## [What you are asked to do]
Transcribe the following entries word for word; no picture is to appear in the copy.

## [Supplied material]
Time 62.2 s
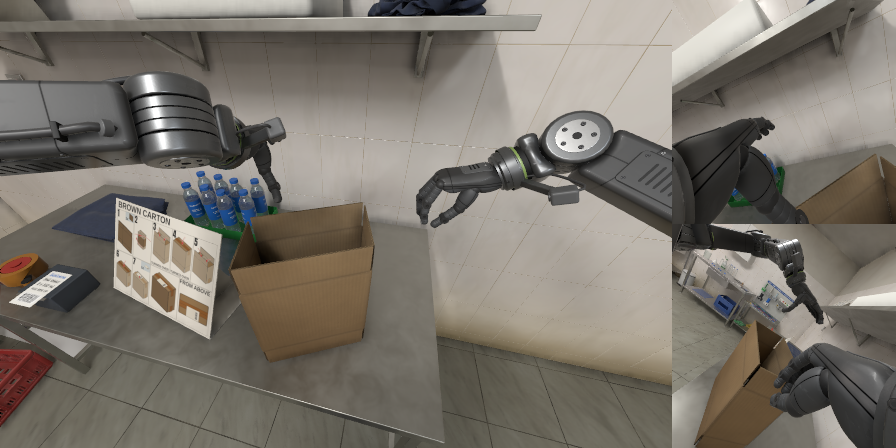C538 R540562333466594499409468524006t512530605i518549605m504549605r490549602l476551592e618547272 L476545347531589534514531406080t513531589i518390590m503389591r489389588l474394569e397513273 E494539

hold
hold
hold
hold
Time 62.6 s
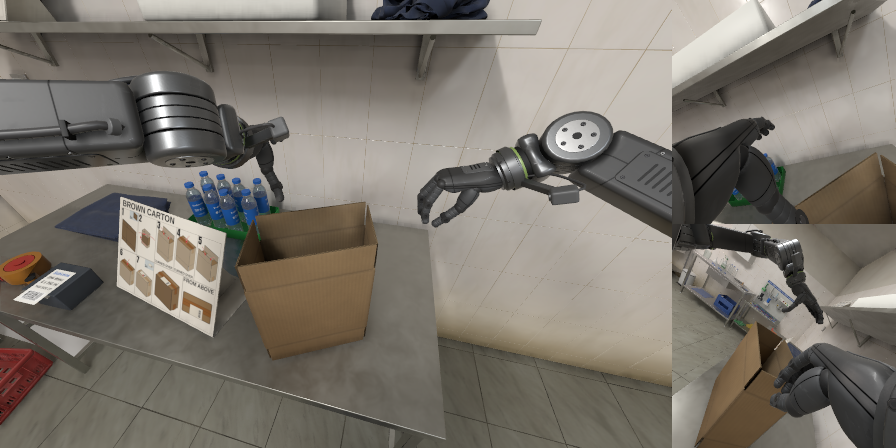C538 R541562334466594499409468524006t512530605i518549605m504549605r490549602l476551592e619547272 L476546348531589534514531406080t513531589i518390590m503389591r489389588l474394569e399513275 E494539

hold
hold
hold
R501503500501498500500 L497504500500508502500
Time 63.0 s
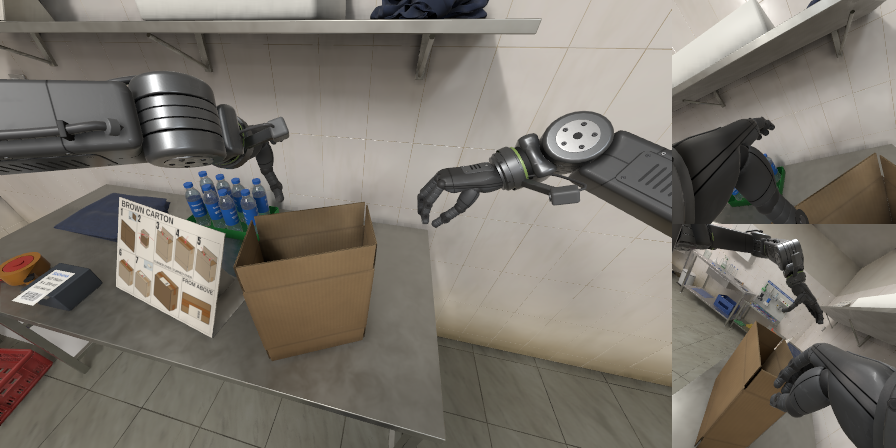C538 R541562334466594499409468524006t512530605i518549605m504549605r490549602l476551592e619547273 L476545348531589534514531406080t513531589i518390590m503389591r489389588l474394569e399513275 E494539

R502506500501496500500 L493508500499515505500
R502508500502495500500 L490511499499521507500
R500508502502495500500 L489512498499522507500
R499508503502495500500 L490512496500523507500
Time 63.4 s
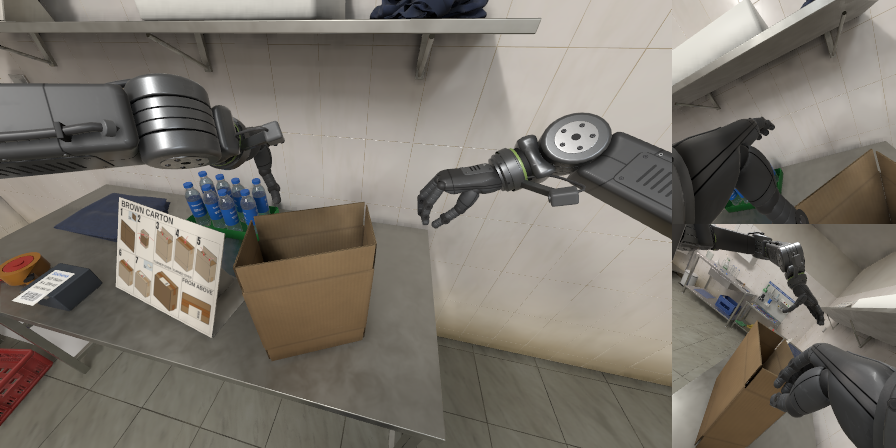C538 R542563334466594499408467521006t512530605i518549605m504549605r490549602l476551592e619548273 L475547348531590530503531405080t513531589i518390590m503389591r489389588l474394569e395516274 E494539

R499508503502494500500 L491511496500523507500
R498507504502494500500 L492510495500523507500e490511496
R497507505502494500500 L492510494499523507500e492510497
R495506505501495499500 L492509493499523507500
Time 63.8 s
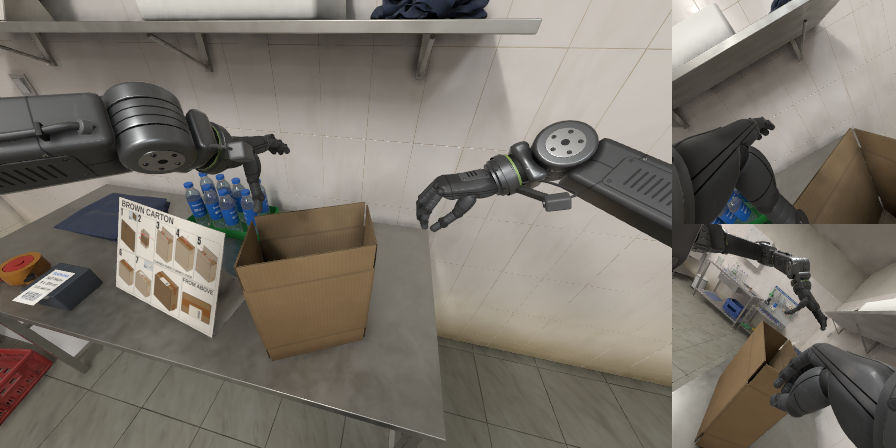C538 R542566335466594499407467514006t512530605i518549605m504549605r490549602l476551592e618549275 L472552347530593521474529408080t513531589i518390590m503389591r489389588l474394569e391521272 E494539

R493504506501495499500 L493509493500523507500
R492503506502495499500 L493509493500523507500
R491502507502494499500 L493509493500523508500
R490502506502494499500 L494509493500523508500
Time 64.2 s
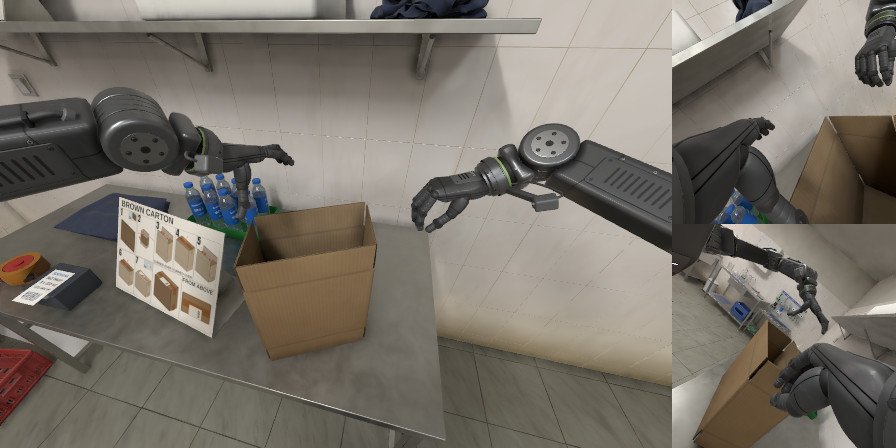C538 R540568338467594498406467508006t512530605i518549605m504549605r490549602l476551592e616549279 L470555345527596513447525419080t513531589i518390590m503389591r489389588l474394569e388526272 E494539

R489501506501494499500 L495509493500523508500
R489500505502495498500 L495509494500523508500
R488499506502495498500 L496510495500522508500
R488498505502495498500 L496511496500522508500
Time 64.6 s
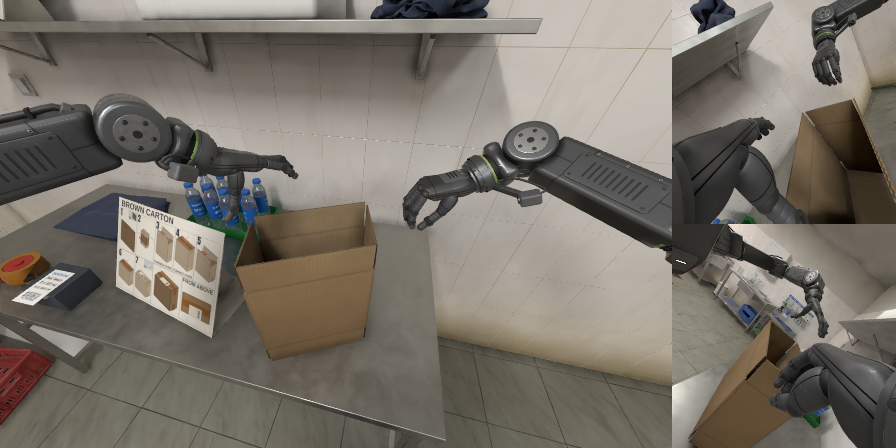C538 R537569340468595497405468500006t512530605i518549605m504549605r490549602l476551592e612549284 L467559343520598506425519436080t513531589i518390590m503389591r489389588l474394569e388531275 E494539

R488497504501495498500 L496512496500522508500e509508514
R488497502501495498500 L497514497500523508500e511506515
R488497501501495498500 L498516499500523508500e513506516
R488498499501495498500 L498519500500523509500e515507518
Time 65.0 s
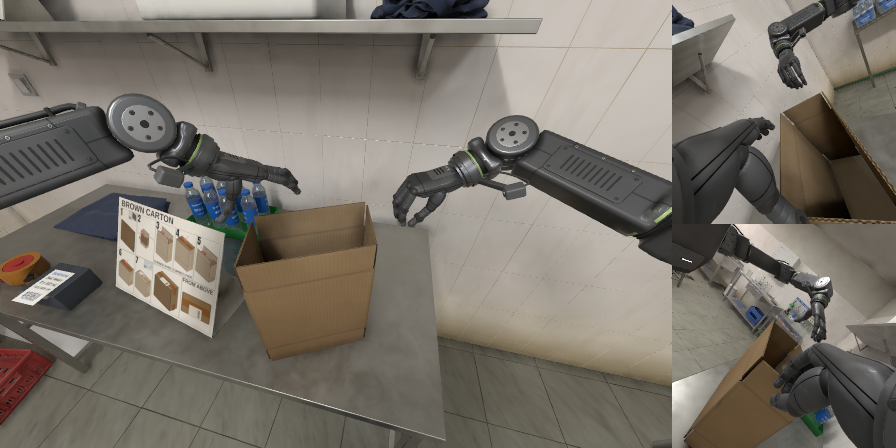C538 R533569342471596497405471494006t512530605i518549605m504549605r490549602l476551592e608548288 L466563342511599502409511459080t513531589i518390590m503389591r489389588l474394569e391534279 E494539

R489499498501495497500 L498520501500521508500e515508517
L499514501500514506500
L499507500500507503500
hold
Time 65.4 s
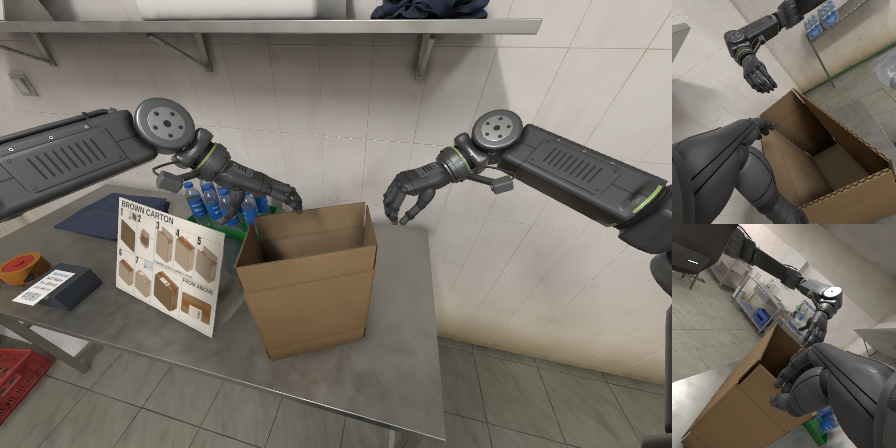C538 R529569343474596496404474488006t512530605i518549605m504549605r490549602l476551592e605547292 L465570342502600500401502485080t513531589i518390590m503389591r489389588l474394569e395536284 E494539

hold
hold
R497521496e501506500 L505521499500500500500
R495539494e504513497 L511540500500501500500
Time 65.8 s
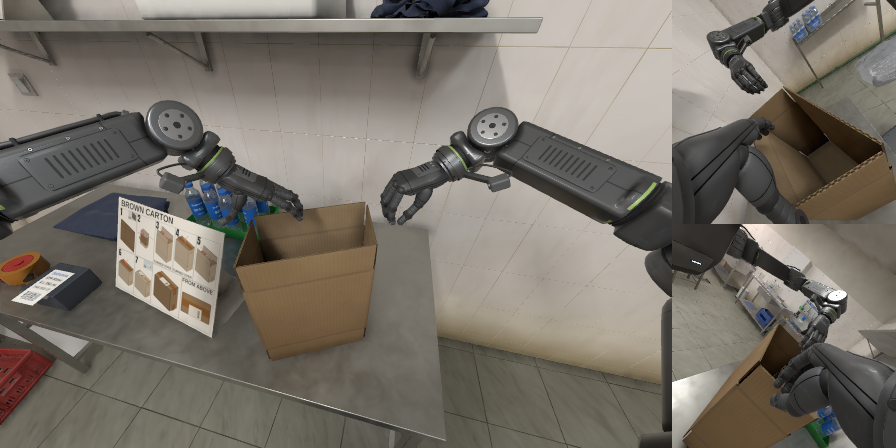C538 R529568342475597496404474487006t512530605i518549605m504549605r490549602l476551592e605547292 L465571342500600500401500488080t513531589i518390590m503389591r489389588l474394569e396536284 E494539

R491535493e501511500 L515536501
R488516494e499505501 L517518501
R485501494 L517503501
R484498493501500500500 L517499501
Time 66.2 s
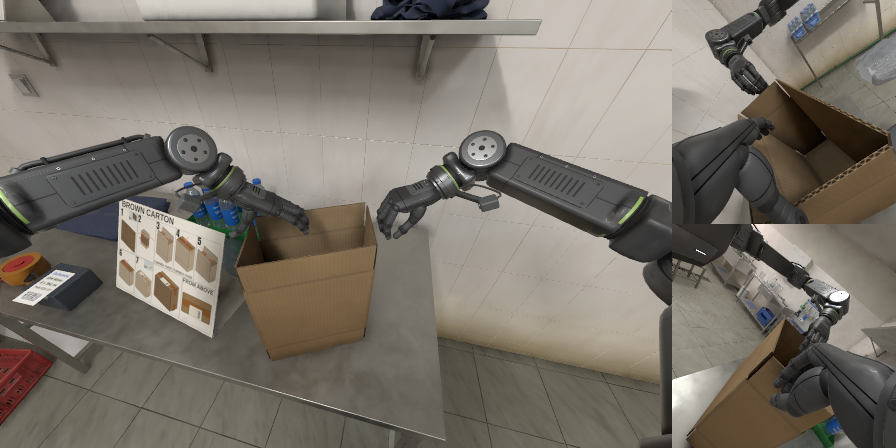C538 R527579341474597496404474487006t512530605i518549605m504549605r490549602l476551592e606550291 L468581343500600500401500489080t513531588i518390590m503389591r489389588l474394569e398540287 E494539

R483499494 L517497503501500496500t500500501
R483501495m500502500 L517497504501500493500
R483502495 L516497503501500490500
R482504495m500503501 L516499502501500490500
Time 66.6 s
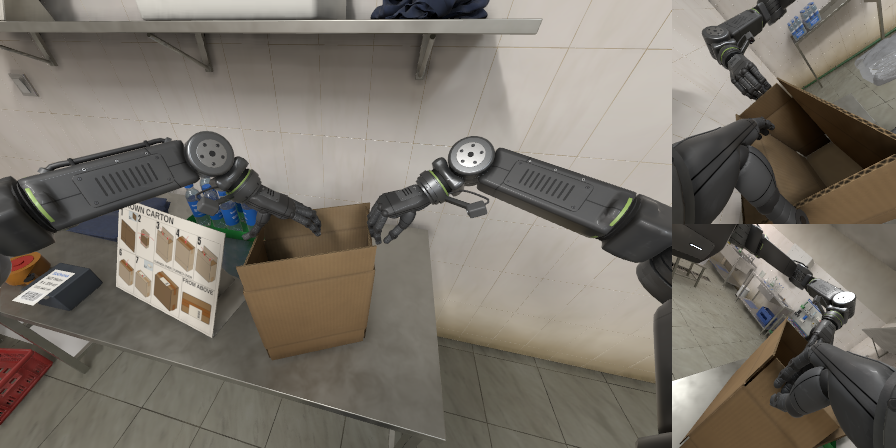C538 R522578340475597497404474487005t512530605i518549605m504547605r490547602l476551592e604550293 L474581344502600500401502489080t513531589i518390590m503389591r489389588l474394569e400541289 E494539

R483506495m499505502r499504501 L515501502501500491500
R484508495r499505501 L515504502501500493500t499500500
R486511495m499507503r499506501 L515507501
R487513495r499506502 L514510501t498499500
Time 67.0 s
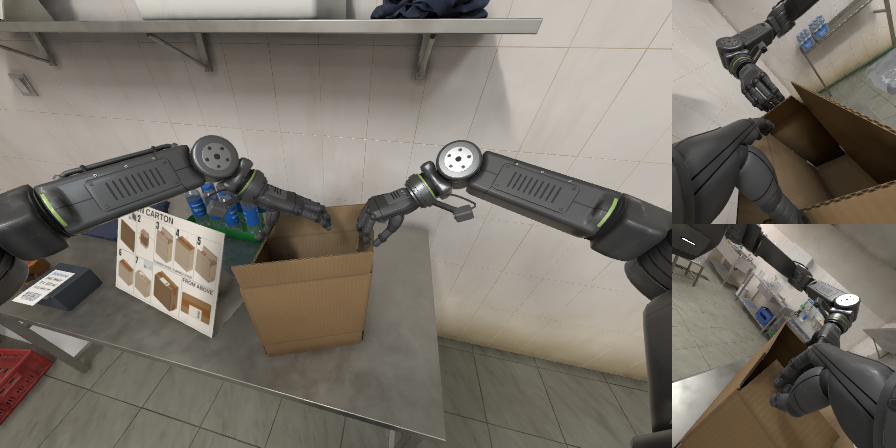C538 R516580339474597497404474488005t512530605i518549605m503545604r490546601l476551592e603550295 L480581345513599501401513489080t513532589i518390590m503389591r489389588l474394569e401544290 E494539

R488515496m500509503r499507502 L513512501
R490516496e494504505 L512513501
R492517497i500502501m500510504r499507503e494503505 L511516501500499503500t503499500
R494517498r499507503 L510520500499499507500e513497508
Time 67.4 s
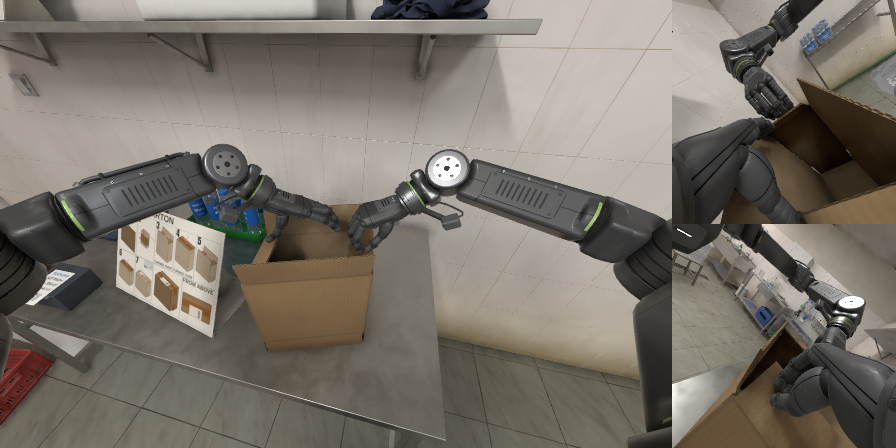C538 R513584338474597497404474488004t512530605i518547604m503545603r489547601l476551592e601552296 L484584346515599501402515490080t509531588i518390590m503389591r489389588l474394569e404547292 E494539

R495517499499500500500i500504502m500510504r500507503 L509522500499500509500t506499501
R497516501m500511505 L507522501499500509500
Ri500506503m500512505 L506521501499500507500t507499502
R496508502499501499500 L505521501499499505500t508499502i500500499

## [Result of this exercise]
Time 62.2 s
C538 R540562333466594499409468524006t512530605i518549605m504549605r490549602l476551592e618547272 L476545347531589534514531406080t513531589i518390590m503389591r489389588l474394569e397513273 E494539

hold
hold
hold
hold
Time 62.6 s
C538 R541562334466594499409468524006t512530605i518549605m504549605r490549602l476551592e619547272 L476546348531589534514531406080t513531589i518390590m503389591r489389588l474394569e399513275 E494539

hold
hold
hold
R501503500501498500500 L497504500500508502500
Time 63.0 s
C538 R541562334466594499409468524006t512530605i518549605m504549605r490549602l476551592e619547273 L476545348531589534514531406080t513531589i518390590m503389591r489389588l474394569e399513275 E494539

R502506500501496500500 L493508500499515505500
R502508500502495500500 L490511499499521507500
R500508502502495500500 L489512498499522507500
R499508503502495500500 L490512496500523507500
Time 63.4 s
C538 R542563334466594499408467521006t512530605i518549605m504549605r490549602l476551592e619548273 L475547348531590530503531405080t513531589i518390590m503389591r489389588l474394569e395516274 E494539

R499508503502494500500 L491511496500523507500
R498507504502494500500 L492510495500523507500e490511496
R497507505502494500500 L492510494499523507500e492510497
R495506505501495499500 L492509493499523507500
Time 63.8 s
C538 R542566335466594499407467514006t512530605i518549605m504549605r490549602l476551592e618549275 L472552347530593521474529408080t513531589i518390590m503389591r489389588l474394569e391521272 E494539

R493504506501495499500 L493509493500523507500
R492503506502495499500 L493509493500523507500
R491502507502494499500 L493509493500523508500
R490502506502494499500 L494509493500523508500
Time 64.2 s
C538 R540568338467594498406467508006t512530605i518549605m504549605r490549602l476551592e616549279 L470555345527596513447525419080t513531589i518390590m503389591r489389588l474394569e388526272 E494539

R489501506501494499500 L495509493500523508500
R489500505502495498500 L495509494500523508500
R488499506502495498500 L496510495500522508500
R488498505502495498500 L496511496500522508500
Time 64.6 s
C538 R537569340468595497405468500006t512530605i518549605m504549605r490549602l476551592e612549284 L467559343520598506425519436080t513531589i518390590m503389591r489389588l474394569e388531275 E494539

R488497504501495498500 L496512496500522508500e509508514
R488497502501495498500 L497514497500523508500e511506515
R488497501501495498500 L498516499500523508500e513506516
R488498499501495498500 L498519500500523509500e515507518
Time 65.0 s
C538 R533569342471596497405471494006t512530605i518549605m504549605r490549602l476551592e608548288 L466563342511599502409511459080t513531589i518390590m503389591r489389588l474394569e391534279 E494539

R489499498501495497500 L498520501500521508500e515508517
L499514501500514506500
L499507500500507503500
hold
Time 65.4 s
C538 R529569343474596496404474488006t512530605i518549605m504549605r490549602l476551592e605547292 L465570342502600500401502485080t513531589i518390590m503389591r489389588l474394569e395536284 E494539

hold
hold
R497521496e501506500 L505521499500500500500
R495539494e504513497 L511540500500501500500
Time 65.8 s
C538 R529568342475597496404474487006t512530605i518549605m504549605r490549602l476551592e605547292 L465571342500600500401500488080t513531589i518390590m503389591r489389588l474394569e396536284 E494539

R491535493e501511500 L515536501
R488516494e499505501 L517518501
R485501494 L517503501
R484498493501500500500 L517499501
Time 66.2 s
C538 R527579341474597496404474487006t512530605i518549605m504549605r490549602l476551592e606550291 L468581343500600500401500489080t513531588i518390590m503389591r489389588l474394569e398540287 E494539

R483499494 L517497503501500496500t500500501
R483501495m500502500 L517497504501500493500
R483502495 L516497503501500490500
R482504495m500503501 L516499502501500490500
Time 66.6 s
C538 R522578340475597497404474487005t512530605i518549605m504547605r490547602l476551592e604550293 L474581344502600500401502489080t513531589i518390590m503389591r489389588l474394569e400541289 E494539

R483506495m499505502r499504501 L515501502501500491500
R484508495r499505501 L515504502501500493500t499500500
R486511495m499507503r499506501 L515507501
R487513495r499506502 L514510501t498499500
Time 67.0 s
C538 R516580339474597497404474488005t512530605i518549605m503545604r490546601l476551592e603550295 L480581345513599501401513489080t513532589i518390590m503389591r489389588l474394569e401544290 E494539

R488515496m500509503r499507502 L513512501
R490516496e494504505 L512513501
R492517497i500502501m500510504r499507503e494503505 L511516501500499503500t503499500
R494517498r499507503 L510520500499499507500e513497508
Time 67.4 s
C538 R513584338474597497404474488004t512530605i518547604m503545603r489547601l476551592e601552296 L484584346515599501402515490080t509531588i518390590m503389591r489389588l474394569e404547292 E494539

R495517499499500500500i500504502m500510504r500507503 L509522500499500509500t506499501
R497516501m500511505 L507522501499500509500
Ri500506503m500512505 L506521501499500507500t507499502
R496508502499501499500 L505521501499499505500t508499502i500500499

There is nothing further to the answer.